Outdoor Japan Exit Reader Mode

What Lies Beyond the Horizon

When I was growing up, Myanmar was one of those places from which you didn’t hear anything good. Mass media and the movies portrayed it as a country where nearly everyone was oppressed, and barring a large-scale revolution, nothing good was likely to happen. I am quite pleased to report what I saw there this spring was a land of hope and optimism.

My mates and I visited specifically for giant trevally (GT) fishing, which took us on a journey well off the tourist track and gave us a chance to pass through local townships and tribal areas as we moved by car from the Thai/Myanmar land border to the Andaman Sea coast.

Along the way we observed folks living simple yet content lives. Despite arriving with the notion we would be off the grid for the better part of a week, it was surprising to see kids sporting street wear and dyed hair speeding around on new scooters or texting one another on smart phones.

Once we got on the mother boat that took us to a small archipelago about 120 kilometers south of the Dawei coastal township, we were even more surprised to learn that multiple families of fishermen resided on the larger islands.

For four days straight we bounced around from point to point, timing our sessions with the tidal movement.
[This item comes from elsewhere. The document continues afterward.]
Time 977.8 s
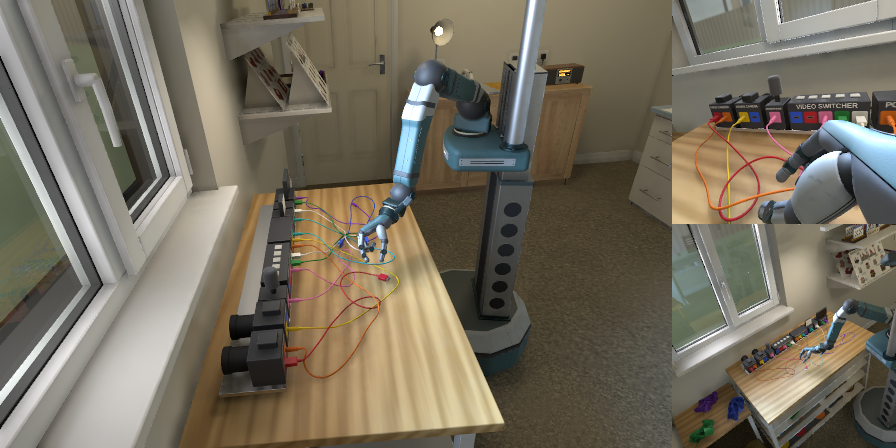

We cast large handmade stickbaits and poppers at clusters of exposed rocks where we reckoned there might be a few GT hiding.
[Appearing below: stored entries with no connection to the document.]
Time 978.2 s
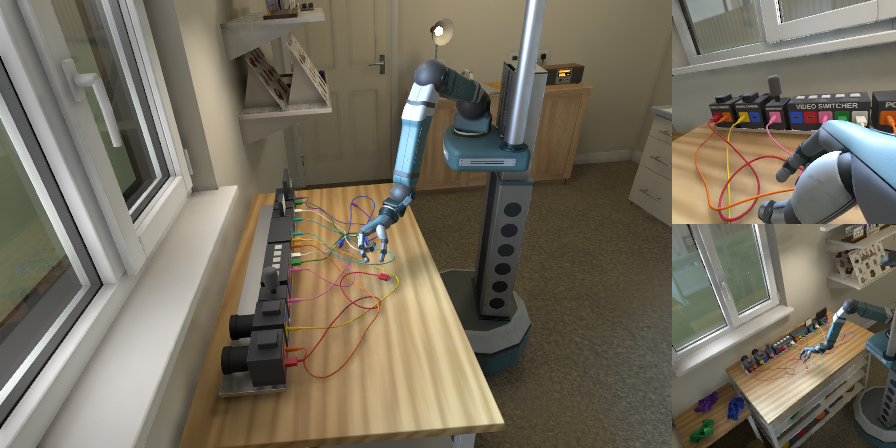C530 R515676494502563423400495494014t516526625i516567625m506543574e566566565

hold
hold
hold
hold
These fish are ambush predators that in many instances will not chase lures that do not enter their strike zone. This means it’s important to present lures accurately and often—think “fish of a thousand casts.”
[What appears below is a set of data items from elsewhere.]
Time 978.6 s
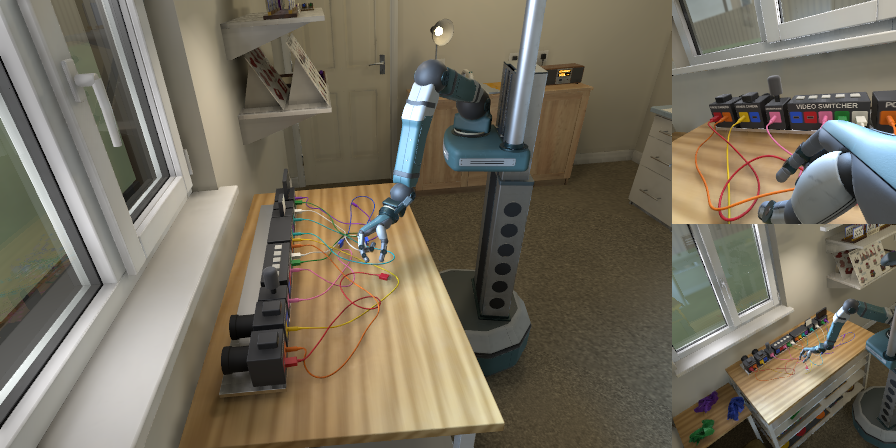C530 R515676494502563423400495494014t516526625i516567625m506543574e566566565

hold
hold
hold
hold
My fishing companions were GT novices like me, but our results were surprisingly good, probably due in no small part to the fishery just recently being opened for recreational angling.

The head guide explained he had been a commercial fishermen for years and got the idea to retool for sport fishing after numerous encounters with huge GT when he dove the same points for lobster.

The specimens we captured weren’t big, but plentiful and a good fit for four guys who, despite having plenty of experience tussling with large tuna in the open ocean, were complete novices when it comes to pulling GT away from jagged rocks.

These fish are often referred to as “thugs” or “gangsters of the reef” because they fight hard and dirty and spank nearly every newbie the first time they go toe to toe with a big one.

Perhaps the most surprising thing we witnessed was a feeding behavior exhibited by many pelagic fish, but not known to happen so frequently with GT. Several times a day, they’d begin voraciously surface feeding on smaller baitfish giving us a chance to race over in the boat and cast into the boil, almost certain to hook up.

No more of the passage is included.